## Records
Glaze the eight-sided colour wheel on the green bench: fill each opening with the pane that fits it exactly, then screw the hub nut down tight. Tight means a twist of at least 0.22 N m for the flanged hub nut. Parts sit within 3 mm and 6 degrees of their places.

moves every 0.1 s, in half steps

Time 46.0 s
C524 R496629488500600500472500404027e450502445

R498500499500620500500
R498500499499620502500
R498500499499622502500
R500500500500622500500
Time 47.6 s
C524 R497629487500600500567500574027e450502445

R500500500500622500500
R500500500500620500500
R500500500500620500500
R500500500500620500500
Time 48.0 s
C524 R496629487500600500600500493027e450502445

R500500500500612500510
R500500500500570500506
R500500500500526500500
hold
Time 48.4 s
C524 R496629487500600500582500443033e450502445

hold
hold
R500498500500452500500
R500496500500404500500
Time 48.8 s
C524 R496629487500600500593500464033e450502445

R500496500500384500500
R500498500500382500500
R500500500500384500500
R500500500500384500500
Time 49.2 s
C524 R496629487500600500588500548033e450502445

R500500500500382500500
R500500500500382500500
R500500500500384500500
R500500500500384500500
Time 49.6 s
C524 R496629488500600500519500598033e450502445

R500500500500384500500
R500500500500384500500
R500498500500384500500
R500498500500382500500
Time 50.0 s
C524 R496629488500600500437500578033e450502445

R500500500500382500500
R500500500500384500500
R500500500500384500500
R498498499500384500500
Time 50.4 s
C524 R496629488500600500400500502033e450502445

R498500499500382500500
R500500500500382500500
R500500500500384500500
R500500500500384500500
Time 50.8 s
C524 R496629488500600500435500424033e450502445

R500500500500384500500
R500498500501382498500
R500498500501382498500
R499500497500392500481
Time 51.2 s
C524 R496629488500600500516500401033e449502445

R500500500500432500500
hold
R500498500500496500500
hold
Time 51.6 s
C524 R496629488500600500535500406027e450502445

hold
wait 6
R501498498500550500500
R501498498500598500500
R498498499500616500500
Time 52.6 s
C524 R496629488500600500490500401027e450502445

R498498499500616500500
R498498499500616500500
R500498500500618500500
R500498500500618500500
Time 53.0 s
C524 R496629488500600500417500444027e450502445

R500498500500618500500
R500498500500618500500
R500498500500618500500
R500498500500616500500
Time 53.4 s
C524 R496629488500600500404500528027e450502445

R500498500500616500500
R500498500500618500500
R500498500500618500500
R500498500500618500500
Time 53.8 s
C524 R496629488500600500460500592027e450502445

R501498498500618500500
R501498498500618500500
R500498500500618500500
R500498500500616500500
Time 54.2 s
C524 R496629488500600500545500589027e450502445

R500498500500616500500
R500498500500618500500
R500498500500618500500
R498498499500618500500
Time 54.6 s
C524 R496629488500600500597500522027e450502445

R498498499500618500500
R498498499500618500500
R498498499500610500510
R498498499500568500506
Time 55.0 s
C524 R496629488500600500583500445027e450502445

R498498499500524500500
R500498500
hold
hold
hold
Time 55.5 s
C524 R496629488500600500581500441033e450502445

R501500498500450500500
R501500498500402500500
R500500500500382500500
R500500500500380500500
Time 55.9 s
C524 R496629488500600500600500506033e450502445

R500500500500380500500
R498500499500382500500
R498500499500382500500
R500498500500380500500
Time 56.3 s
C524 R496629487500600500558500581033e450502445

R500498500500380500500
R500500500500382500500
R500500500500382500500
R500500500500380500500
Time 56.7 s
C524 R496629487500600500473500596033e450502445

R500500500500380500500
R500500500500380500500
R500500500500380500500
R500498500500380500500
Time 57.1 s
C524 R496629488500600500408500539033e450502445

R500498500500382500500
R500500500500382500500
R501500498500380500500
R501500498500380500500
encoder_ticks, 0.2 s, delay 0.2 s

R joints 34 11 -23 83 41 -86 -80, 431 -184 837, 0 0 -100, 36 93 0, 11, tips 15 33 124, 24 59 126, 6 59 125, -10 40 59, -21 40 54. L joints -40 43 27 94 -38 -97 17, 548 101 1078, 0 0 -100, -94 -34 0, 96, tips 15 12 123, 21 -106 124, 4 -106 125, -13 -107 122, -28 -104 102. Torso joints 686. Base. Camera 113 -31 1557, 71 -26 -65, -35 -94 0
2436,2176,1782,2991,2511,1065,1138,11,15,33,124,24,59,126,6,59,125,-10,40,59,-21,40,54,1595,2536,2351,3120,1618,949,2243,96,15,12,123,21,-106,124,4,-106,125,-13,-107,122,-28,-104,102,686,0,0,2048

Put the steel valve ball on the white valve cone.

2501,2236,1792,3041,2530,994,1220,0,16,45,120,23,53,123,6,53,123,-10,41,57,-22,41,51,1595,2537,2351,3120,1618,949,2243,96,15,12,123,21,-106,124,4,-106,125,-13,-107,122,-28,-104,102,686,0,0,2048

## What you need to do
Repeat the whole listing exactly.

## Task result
Glaze the eight-sided colour wheel on the green bench: fill each opening with the pane that fits it exactly, then screw the hub nut down tight. Tight means a twist of at least 0.22 N m for the flanged hub nut. Parts sit within 3 mm and 6 degrees of their places.

moves every 0.1 s, in half steps

Time 46.0 s
C524 R496629488500600500472500404027e450502445

R498500499500620500500
R498500499499620502500
R498500499499622502500
R500500500500622500500
Time 47.6 s
C524 R497629487500600500567500574027e450502445

R500500500500622500500
R500500500500620500500
R500500500500620500500
R500500500500620500500
Time 48.0 s
C524 R496629487500600500600500493027e450502445

R500500500500612500510
R500500500500570500506
R500500500500526500500
hold
Time 48.4 s
C524 R496629487500600500582500443033e450502445

hold
hold
R500498500500452500500
R500496500500404500500
Time 48.8 s
C524 R496629487500600500593500464033e450502445

R500496500500384500500
R500498500500382500500
R500500500500384500500
R500500500500384500500
Time 49.2 s
C524 R496629487500600500588500548033e450502445

R500500500500382500500
R500500500500382500500
R500500500500384500500
R500500500500384500500
Time 49.6 s
C524 R496629488500600500519500598033e450502445

R500500500500384500500
R500500500500384500500
R500498500500384500500
R500498500500382500500
Time 50.0 s
C524 R496629488500600500437500578033e450502445

R500500500500382500500
R500500500500384500500
R500500500500384500500
R498498499500384500500
Time 50.4 s
C524 R496629488500600500400500502033e450502445

R498500499500382500500
R500500500500382500500
R500500500500384500500
R500500500500384500500
Time 50.8 s
C524 R496629488500600500435500424033e450502445

R500500500500384500500
R500498500501382498500
R500498500501382498500
R499500497500392500481
Time 51.2 s
C524 R496629488500600500516500401033e449502445

R500500500500432500500
hold
R500498500500496500500
hold
Time 51.6 s
C524 R496629488500600500535500406027e450502445

hold
wait 6
R501498498500550500500
R501498498500598500500
R498498499500616500500
Time 52.6 s
C524 R496629488500600500490500401027e450502445

R498498499500616500500
R498498499500616500500
R500498500500618500500
R500498500500618500500
Time 53.0 s
C524 R496629488500600500417500444027e450502445

R500498500500618500500
R500498500500618500500
R500498500500618500500
R500498500500616500500
Time 53.4 s
C524 R496629488500600500404500528027e450502445

R500498500500616500500
R500498500500618500500
R500498500500618500500
R500498500500618500500
Time 53.8 s
C524 R496629488500600500460500592027e450502445

R501498498500618500500
R501498498500618500500
R500498500500618500500
R500498500500616500500
Time 54.2 s
C524 R496629488500600500545500589027e450502445

R500498500500616500500
R500498500500618500500
R500498500500618500500
R498498499500618500500
Time 54.6 s
C524 R496629488500600500597500522027e450502445

R498498499500618500500
R498498499500618500500
R498498499500610500510
R498498499500568500506
Time 55.0 s
C524 R496629488500600500583500445027e450502445

R498498499500524500500
R500498500
hold
hold
hold
Time 55.5 s
C524 R496629488500600500581500441033e450502445

R501500498500450500500
R501500498500402500500
R500500500500382500500
R500500500500380500500
Time 55.9 s
C524 R496629488500600500600500506033e450502445

R500500500500380500500
R498500499500382500500
R498500499500382500500
R500498500500380500500
Time 56.3 s
C524 R496629487500600500558500581033e450502445

R500498500500380500500
R500500500500382500500
R500500500500382500500
R500500500500380500500
Time 56.7 s
C524 R496629487500600500473500596033e450502445

R500500500500380500500
R500500500500380500500
R500500500500380500500
R500498500500380500500
Time 57.1 s
C524 R496629488500600500408500539033e450502445

R500498500500382500500
R500500500500382500500
R501500498500380500500
R501500498500380500500
encoder_ticks, 0.2 s, delay 0.2 s

R joints 34 11 -23 83 41 -86 -80, 431 -184 837, 0 0 -100, 36 93 0, 11, tips 15 33 124, 24 59 126, 6 59 125, -10 40 59, -21 40 54. L joints -40 43 27 94 -38 -97 17, 548 101 1078, 0 0 -100, -94 -34 0, 96, tips 15 12 123, 21 -106 124, 4 -106 125, -13 -107 122, -28 -104 102. Torso joints 686. Base. Camera 113 -31 1557, 71 -26 -65, -35 -94 0
2436,2176,1782,2991,2511,1065,1138,11,15,33,124,24,59,126,6,59,125,-10,40,59,-21,40,54,1595,2536,2351,3120,1618,949,2243,96,15,12,123,21,-106,124,4,-106,125,-13,-107,122,-28,-104,102,686,0,0,2048

Put the steel valve ball on the white valve cone.

2501,2236,1792,3041,2530,994,1220,0,16,45,120,23,53,123,6,53,123,-10,41,57,-22,41,51,1595,2537,2351,3120,1618,949,2243,96,15,12,123,21,-106,124,4,-106,125,-13,-107,122,-28,-104,102,686,0,0,2048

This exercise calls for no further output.